1, wash the lobster, remove the shrimp meat and chop it into mung bean-sized particles; Washing water chestnut, peeling and chopping into fine particles; Ginger and onion are mashed into juice; Blanch broccoli in a boiling water pot, take it out, and mix it with Sichuan salt, monosodium glutamate and sesame oil; Blanched garlic shoots are cut and mixed, and then braided into flowers for later use.

2, lobster meat, water chestnut into the basin, add ginger, onion juice, Sichuan salt, monosodium glutamate, egg white, wet starch, pepper and stir well to form a dry paste for later use.

3. Take a large plate, sprinkle a layer of flour first, then squeeze the shrimp paste into 24 balls, put them on the bread flour, and roll a layer of bread flour for later use.

4. Set the pan on fire, and when the refined oil is burned to 70% heat, put the lobster shell into shape, fry it in the pan until it is shaped and mature, then put it in the pan and put it on the table, then fry the shrimp balls in the pan until they are golden brown and ripe, then take them out into the middle of the shrimp shells, set broccoli on both sides, and put the garlic sprouts and salt and pepper flavors into a small plate and serve them at the same time.

05

Baked pine mushrooms with cheese Canadian lobster

Raw materials:

Canada lobster, Luzhi Island Tricholoma matsutake, and fresh mushrooms.

Seasoning:

Brandy, yellow mustard, cream, salt, pepper, parmesan cheese crumbs, and dried onions.

Practice:

1, lobster meat is shelled and cut into pieces.

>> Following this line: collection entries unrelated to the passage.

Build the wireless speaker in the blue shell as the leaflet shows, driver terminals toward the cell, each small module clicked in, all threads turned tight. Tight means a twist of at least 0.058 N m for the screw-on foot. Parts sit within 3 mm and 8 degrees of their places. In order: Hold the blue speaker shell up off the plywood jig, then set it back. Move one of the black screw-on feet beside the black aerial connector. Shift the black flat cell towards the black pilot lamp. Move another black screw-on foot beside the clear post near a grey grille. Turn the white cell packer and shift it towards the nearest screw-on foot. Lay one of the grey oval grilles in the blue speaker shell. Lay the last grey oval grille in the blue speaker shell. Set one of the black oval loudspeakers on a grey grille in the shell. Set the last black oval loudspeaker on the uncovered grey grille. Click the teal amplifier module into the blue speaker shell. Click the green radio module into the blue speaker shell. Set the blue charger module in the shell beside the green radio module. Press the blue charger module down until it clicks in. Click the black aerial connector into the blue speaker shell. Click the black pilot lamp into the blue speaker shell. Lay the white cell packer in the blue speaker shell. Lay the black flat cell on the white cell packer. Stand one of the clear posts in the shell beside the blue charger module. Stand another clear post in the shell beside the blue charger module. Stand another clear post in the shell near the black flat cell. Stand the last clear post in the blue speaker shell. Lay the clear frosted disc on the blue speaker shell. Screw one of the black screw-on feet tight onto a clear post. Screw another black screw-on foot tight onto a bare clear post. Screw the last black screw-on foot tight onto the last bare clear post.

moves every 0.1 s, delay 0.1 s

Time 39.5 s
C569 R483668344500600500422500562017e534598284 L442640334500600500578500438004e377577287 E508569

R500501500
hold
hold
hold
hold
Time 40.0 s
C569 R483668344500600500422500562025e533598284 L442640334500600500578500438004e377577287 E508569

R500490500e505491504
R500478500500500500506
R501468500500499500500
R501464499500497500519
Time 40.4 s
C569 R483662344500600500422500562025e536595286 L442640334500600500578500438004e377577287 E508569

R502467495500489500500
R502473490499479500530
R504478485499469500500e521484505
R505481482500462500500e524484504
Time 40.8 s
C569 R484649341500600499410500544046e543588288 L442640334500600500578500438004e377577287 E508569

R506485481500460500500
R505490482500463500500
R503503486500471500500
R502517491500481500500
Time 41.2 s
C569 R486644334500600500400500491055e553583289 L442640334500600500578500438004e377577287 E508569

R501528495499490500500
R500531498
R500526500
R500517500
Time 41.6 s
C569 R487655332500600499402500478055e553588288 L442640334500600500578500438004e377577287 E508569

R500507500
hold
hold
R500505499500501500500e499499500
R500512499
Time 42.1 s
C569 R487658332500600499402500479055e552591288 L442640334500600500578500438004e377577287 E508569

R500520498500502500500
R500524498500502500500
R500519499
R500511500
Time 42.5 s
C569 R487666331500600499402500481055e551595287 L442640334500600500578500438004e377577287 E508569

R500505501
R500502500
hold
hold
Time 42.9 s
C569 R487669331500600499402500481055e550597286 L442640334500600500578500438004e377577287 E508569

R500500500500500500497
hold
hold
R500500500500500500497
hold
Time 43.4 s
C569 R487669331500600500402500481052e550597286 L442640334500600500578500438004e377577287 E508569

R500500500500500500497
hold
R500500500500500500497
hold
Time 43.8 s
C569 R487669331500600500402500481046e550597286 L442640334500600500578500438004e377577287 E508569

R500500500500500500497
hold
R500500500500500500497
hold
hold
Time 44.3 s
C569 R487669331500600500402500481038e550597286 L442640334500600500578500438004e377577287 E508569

2. Soak Tricholoma matsutake in warm water at 40℃ for 20 minutes, and cut fresh mushrooms into pieces.

3, the pot is on fire, and the olive oil is smashed with dried onions.

4, the pine mushrooms, add brandy and lobster.

5, after the lobster, light an open flame.

6. When brandy volatilizes half, add yellow mustard, cream, salt and pepper to taste.

7. After collecting the juice, pour the fried ingredients, put the cheese out of the pot, then sprinkle the cheese, and finally bake it in the oven for coloring, and then serve.

06

Lobster with tomato sauce

Raw materials:

One lobster, egg skin, sliced ham and coriander.

Ingredients:

Gelatin powder, seasoning.

Practice:

1, steam the lobster to 80% maturity, chop the head and tail, shell, cut the shrimp into strips, and add seasoning to pickle. Cut the egg skin into rectangles, wrap the shrimp into rolls, and wrap more than 20 rolls.

2. Take another 10 cup-shaped small bowls, oil them, add coriander and ham slices, put the rest of the shrimp meat into the small bowls, and pour in the boiled and flavored gelatin juice. Then roll the egg skin into the oil pan and fry it, put it in a plate, pour it with tomato sauce, put cooled lobster jelly on both sides, and put it on the head and tail.

07

Salt and pepper lobster

Raw materials:

Lobster

Ingredients:

Onion, ginger, garlic, pepper, salt and pepper powder, salt, oil, sugar, vinegar, cooking wine.

Practice:

1, clean the lobster.

2. Cut onions, ginger, garlic and peppers for later use.

3, the pot is hot, add oil and add onion, ginger, garlic and pepper to saute.

4. Pour in the lobster and stir fry. Pour boiling water, add salt and pepper, cooking wine, salt, sugar and vinegar, mix well, cover and burn.